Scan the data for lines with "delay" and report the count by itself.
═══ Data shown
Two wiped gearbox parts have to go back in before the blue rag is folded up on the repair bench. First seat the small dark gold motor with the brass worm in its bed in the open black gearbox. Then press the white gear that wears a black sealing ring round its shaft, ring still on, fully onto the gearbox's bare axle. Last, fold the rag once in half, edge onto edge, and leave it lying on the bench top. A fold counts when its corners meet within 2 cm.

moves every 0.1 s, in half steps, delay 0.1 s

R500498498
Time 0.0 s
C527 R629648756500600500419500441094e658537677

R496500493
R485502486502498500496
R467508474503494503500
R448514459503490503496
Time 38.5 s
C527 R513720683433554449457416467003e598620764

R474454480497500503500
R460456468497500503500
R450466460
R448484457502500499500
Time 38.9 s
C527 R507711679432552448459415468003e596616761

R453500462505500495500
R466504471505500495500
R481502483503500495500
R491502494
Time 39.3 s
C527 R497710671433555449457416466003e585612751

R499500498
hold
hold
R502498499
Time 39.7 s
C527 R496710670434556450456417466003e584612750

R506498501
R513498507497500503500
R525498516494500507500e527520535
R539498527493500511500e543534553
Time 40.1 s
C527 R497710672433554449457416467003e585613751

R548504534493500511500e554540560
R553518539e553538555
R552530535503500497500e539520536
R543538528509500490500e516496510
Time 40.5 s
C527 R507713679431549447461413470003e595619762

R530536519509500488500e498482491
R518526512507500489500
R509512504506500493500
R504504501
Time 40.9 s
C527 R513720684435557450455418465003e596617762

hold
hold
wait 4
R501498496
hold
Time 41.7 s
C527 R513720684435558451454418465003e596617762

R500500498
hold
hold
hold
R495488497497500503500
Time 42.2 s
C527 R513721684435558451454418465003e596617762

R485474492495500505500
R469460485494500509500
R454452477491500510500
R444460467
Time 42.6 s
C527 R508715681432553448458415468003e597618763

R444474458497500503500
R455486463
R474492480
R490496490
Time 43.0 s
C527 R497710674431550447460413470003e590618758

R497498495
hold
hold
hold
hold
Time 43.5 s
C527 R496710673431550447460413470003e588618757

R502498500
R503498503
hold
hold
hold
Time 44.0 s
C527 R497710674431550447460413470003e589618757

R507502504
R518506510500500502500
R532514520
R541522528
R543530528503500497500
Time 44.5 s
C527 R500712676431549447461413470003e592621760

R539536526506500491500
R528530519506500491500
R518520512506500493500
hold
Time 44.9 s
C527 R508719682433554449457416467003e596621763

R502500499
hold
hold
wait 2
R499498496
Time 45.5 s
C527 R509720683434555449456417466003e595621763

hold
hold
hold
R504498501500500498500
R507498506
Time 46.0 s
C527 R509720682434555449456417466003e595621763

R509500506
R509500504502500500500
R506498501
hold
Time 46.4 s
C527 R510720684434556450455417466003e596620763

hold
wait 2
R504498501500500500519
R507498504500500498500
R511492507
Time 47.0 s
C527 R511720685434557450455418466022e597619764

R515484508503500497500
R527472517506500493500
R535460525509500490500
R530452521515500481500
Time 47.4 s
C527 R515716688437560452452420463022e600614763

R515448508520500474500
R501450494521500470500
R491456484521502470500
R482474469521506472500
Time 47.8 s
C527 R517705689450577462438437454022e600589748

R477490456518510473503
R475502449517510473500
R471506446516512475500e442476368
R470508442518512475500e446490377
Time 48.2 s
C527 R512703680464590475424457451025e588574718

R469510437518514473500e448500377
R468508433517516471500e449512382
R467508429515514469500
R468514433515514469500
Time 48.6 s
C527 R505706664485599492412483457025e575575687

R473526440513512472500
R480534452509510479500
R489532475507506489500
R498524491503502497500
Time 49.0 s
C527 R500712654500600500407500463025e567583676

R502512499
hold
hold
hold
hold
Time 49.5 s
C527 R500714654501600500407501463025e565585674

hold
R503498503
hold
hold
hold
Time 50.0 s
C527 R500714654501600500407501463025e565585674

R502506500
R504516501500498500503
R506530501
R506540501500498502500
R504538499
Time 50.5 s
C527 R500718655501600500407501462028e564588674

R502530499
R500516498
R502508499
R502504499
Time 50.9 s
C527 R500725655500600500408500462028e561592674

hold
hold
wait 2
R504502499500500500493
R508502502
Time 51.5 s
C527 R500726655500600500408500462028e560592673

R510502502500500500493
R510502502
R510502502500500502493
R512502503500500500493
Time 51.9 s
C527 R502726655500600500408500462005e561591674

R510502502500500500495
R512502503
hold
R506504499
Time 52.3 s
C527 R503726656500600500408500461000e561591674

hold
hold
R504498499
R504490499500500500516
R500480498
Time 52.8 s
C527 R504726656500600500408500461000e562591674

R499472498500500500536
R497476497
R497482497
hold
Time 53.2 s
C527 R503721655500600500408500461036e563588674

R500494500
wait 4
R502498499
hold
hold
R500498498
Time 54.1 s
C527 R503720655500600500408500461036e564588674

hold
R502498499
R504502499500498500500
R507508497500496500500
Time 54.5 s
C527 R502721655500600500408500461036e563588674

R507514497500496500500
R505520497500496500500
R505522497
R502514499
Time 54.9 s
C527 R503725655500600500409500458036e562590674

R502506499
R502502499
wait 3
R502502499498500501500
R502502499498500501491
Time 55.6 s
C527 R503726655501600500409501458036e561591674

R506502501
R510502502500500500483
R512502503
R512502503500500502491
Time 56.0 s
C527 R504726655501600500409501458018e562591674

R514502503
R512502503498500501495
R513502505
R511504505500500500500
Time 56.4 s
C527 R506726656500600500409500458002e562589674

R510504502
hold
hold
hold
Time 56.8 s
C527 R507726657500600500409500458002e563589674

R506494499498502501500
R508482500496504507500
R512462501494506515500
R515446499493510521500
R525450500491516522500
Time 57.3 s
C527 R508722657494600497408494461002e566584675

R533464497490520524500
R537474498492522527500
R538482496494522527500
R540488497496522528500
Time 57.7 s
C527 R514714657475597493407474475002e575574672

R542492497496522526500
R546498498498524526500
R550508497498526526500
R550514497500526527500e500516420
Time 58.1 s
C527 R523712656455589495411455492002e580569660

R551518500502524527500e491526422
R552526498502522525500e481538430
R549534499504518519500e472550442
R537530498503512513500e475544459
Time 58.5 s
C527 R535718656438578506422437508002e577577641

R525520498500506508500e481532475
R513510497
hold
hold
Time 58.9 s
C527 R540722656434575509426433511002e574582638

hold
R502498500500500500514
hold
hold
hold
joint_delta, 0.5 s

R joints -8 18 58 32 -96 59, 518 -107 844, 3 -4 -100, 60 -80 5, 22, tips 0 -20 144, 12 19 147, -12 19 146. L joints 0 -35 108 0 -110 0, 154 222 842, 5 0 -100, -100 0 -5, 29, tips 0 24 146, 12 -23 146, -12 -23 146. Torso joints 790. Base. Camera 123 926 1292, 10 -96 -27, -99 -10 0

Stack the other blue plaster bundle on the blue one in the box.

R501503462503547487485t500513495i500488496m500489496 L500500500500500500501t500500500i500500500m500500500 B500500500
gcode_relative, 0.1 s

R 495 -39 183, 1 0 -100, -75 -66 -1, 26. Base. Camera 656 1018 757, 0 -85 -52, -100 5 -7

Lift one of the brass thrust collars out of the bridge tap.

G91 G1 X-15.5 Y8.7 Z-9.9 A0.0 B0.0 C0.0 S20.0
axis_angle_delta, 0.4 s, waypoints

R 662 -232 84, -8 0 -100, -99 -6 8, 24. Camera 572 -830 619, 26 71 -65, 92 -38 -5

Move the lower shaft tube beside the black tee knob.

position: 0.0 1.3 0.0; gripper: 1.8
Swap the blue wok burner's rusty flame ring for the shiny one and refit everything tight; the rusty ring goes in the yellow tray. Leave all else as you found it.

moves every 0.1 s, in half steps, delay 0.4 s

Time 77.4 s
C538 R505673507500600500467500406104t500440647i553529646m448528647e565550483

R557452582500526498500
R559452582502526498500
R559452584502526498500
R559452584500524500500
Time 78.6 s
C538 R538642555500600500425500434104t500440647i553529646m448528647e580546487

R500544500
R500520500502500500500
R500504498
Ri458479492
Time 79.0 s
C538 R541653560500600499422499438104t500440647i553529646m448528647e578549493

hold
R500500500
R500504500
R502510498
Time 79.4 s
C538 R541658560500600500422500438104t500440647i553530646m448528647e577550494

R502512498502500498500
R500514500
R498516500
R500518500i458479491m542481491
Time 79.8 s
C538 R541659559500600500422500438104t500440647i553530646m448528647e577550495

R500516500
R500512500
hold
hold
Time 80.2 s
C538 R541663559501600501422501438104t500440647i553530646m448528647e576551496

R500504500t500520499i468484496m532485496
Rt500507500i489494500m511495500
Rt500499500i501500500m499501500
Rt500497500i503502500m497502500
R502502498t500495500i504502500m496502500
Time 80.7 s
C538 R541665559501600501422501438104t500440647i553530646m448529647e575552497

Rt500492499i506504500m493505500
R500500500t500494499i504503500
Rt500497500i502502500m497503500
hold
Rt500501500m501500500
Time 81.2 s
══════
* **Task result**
2